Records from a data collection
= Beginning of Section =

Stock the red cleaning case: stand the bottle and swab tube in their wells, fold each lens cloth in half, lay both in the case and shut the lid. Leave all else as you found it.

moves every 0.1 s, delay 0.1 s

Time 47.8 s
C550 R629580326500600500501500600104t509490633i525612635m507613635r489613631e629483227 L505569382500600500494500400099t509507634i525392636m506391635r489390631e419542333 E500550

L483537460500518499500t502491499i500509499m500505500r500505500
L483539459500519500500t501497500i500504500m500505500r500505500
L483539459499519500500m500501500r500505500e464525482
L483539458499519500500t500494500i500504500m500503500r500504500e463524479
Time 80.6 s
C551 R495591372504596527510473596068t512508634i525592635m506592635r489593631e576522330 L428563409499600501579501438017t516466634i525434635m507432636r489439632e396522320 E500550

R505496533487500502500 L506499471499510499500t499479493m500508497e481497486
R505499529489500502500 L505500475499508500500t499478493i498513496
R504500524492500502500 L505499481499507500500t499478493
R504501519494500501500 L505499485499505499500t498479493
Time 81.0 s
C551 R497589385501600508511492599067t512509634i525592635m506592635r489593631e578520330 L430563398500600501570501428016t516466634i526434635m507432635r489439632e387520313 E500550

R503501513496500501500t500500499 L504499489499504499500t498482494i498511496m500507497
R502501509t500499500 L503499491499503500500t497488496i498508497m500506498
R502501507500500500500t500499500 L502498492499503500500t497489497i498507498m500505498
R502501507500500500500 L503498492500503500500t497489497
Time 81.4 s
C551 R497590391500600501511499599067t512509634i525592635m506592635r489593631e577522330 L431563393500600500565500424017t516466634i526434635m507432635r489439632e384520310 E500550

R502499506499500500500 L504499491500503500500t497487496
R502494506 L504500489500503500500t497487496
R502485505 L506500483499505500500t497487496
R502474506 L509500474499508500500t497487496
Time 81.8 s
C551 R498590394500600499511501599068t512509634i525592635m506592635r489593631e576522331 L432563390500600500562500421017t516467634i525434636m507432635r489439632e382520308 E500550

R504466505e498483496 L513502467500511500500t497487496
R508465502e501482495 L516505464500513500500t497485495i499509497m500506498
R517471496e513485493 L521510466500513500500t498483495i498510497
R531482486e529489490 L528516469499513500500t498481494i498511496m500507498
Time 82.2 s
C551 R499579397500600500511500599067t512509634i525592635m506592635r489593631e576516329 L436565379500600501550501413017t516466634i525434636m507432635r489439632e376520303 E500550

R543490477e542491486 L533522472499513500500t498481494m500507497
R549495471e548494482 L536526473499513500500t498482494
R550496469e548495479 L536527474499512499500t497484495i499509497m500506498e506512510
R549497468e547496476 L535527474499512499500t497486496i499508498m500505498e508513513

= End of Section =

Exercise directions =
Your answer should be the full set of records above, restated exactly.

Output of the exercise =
Stock the red cleaning case: stand the bottle and swab tube in their wells, fold each lens cloth in half, lay both in the case and shut the lid. Leave all else as you found it.

moves every 0.1 s, delay 0.1 s

Time 47.8 s
C550 R629580326500600500501500600104t509490633i525612635m507613635r489613631e629483227 L505569382500600500494500400099t509507634i525392636m506391635r489390631e419542333 E500550

L483537460500518499500t502491499i500509499m500505500r500505500
L483539459500519500500t501497500i500504500m500505500r500505500
L483539459499519500500m500501500r500505500e464525482
L483539458499519500500t500494500i500504500m500503500r500504500e463524479
Time 80.6 s
C551 R495591372504596527510473596068t512508634i525592635m506592635r489593631e576522330 L428563409499600501579501438017t516466634i525434635m507432636r489439632e396522320 E500550

R505496533487500502500 L506499471499510499500t499479493m500508497e481497486
R505499529489500502500 L505500475499508500500t499478493i498513496
R504500524492500502500 L505499481499507500500t499478493
R504501519494500501500 L505499485499505499500t498479493
Time 81.0 s
C551 R497589385501600508511492599067t512509634i525592635m506592635r489593631e578520330 L430563398500600501570501428016t516466634i526434635m507432635r489439632e387520313 E500550

R503501513496500501500t500500499 L504499489499504499500t498482494i498511496m500507497
R502501509t500499500 L503499491499503500500t497488496i498508497m500506498
R502501507500500500500t500499500 L502498492499503500500t497489497i498507498m500505498
R502501507500500500500 L503498492500503500500t497489497
Time 81.4 s
C551 R497590391500600501511499599067t512509634i525592635m506592635r489593631e577522330 L431563393500600500565500424017t516466634i526434635m507432635r489439632e384520310 E500550

R502499506499500500500 L504499491500503500500t497487496
R502494506 L504500489500503500500t497487496
R502485505 L506500483499505500500t497487496
R502474506 L509500474499508500500t497487496
Time 81.8 s
C551 R498590394500600499511501599068t512509634i525592635m506592635r489593631e576522331 L432563390500600500562500421017t516467634i525434636m507432635r489439632e382520308 E500550

R504466505e498483496 L513502467500511500500t497487496
R508465502e501482495 L516505464500513500500t497485495i499509497m500506498
R517471496e513485493 L521510466500513500500t498483495i498510497
R531482486e529489490 L528516469499513500500t498481494i498511496m500507498
Time 82.2 s
C551 R499579397500600500511500599067t512509634i525592635m506592635r489593631e576516329 L436565379500600501550501413017t516466634i525434636m507432635r489439632e376520303 E500550

R543490477e542491486 L533522472499513500500t498481494m500507497
R549495471e548494482 L536526473499513500500t498482494
R550496469e548495479 L536527474499512499500t497484495i499509497m500506498e506512510
R549497468e547496476 L535527474499512499500t497486496i499508498m500505498e508513513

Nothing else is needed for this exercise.